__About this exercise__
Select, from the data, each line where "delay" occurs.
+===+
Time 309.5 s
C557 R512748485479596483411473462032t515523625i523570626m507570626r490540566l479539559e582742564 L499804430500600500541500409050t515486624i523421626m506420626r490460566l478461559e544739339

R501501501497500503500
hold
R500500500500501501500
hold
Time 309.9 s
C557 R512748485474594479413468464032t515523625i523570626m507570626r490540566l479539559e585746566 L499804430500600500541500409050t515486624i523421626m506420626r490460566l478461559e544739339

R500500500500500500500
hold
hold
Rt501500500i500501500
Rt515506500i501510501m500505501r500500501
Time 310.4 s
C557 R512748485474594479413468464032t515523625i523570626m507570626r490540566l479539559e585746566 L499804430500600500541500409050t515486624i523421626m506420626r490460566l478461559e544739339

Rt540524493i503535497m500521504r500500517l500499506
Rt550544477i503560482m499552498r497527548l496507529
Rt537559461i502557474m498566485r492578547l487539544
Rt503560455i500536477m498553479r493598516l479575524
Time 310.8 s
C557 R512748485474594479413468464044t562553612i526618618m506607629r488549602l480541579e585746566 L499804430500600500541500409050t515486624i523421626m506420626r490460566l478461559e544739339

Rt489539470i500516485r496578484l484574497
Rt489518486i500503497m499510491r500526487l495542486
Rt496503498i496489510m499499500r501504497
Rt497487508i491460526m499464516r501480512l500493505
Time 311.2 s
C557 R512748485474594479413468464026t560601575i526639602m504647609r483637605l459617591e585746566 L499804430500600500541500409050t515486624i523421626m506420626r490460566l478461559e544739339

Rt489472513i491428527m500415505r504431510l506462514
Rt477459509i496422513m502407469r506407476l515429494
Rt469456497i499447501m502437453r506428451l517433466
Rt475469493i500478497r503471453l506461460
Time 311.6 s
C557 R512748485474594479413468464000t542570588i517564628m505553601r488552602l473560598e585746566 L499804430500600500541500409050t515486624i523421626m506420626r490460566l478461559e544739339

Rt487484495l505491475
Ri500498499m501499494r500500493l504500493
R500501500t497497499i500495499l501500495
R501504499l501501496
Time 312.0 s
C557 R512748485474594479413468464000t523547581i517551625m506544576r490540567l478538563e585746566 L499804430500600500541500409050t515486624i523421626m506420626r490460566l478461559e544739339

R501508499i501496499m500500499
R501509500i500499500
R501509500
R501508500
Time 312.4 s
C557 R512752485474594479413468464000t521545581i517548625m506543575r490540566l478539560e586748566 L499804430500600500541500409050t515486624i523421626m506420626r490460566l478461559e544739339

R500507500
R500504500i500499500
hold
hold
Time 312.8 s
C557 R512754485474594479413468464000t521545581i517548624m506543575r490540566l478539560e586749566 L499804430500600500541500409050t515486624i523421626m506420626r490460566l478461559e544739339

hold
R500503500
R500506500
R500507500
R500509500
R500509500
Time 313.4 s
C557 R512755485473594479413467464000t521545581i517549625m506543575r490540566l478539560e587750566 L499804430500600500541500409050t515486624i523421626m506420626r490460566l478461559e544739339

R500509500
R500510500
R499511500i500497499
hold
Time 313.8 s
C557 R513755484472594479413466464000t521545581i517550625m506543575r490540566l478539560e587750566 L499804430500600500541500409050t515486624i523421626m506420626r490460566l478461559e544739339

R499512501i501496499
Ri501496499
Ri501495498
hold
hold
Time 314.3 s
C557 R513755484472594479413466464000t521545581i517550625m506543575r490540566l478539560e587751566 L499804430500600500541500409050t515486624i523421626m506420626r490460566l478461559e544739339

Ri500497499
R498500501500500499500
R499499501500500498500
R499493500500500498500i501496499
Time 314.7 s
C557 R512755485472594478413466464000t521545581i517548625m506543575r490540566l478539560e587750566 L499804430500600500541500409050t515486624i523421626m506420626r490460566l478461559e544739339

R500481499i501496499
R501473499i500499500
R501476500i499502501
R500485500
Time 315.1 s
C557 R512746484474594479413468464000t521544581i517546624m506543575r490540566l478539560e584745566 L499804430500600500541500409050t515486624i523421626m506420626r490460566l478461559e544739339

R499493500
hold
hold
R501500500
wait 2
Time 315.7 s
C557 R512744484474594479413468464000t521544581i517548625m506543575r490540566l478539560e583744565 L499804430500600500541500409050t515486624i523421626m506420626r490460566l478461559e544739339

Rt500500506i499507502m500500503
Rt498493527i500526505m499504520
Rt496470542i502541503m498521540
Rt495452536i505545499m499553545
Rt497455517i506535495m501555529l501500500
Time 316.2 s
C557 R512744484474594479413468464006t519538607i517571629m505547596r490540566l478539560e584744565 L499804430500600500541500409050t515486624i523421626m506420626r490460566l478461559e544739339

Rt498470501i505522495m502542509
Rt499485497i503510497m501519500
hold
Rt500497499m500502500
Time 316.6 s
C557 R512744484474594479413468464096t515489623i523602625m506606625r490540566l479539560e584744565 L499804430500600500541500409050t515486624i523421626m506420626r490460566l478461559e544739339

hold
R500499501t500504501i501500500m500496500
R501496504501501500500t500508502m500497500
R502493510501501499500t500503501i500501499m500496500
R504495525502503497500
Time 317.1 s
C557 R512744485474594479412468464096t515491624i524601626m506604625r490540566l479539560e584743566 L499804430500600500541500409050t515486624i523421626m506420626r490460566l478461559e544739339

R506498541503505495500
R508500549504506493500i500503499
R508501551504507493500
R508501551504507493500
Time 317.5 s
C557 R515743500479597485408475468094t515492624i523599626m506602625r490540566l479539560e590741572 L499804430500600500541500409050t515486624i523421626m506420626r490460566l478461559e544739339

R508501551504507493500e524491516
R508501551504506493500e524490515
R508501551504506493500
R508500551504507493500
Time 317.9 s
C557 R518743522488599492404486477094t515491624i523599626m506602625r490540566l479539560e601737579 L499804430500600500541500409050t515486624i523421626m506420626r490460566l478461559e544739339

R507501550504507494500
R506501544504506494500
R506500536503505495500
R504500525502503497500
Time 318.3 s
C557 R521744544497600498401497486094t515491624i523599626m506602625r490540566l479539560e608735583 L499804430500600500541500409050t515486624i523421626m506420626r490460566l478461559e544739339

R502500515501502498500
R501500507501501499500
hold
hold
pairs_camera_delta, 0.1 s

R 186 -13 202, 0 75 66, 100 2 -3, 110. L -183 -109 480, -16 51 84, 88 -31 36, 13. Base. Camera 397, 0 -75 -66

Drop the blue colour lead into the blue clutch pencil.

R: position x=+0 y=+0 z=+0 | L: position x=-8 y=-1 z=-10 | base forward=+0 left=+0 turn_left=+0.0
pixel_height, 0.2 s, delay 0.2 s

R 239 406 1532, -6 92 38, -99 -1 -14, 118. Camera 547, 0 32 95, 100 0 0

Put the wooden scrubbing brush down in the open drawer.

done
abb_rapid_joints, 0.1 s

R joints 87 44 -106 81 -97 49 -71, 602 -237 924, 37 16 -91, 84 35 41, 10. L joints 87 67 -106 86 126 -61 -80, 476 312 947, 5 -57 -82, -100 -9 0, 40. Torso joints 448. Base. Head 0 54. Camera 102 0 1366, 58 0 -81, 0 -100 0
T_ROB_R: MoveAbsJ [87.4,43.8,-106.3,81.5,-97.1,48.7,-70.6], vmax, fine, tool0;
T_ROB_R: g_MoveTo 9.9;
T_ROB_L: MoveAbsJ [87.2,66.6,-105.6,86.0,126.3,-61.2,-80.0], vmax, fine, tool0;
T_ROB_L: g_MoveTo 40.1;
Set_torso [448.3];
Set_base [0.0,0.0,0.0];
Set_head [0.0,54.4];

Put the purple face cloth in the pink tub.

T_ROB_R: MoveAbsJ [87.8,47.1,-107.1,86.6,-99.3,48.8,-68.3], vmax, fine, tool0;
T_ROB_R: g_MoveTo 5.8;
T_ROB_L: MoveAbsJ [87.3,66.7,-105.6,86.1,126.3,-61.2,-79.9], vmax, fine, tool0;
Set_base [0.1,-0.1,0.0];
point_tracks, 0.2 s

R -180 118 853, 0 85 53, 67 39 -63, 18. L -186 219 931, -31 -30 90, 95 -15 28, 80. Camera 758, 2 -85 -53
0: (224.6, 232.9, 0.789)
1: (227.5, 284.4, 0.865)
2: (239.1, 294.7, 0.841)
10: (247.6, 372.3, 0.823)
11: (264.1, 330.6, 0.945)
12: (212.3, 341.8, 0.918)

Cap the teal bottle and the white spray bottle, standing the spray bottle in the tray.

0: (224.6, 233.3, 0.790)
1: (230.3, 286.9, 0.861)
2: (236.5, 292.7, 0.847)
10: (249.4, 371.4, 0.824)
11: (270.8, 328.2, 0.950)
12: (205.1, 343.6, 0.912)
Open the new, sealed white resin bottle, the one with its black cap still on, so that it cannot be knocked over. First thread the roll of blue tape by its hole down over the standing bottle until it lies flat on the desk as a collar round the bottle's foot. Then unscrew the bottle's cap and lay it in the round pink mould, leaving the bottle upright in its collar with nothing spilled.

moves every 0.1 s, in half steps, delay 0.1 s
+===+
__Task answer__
pixel_height, 0.2 s, delay 0.2 s
moves every 0.1 s, in half steps, delay 0.1 s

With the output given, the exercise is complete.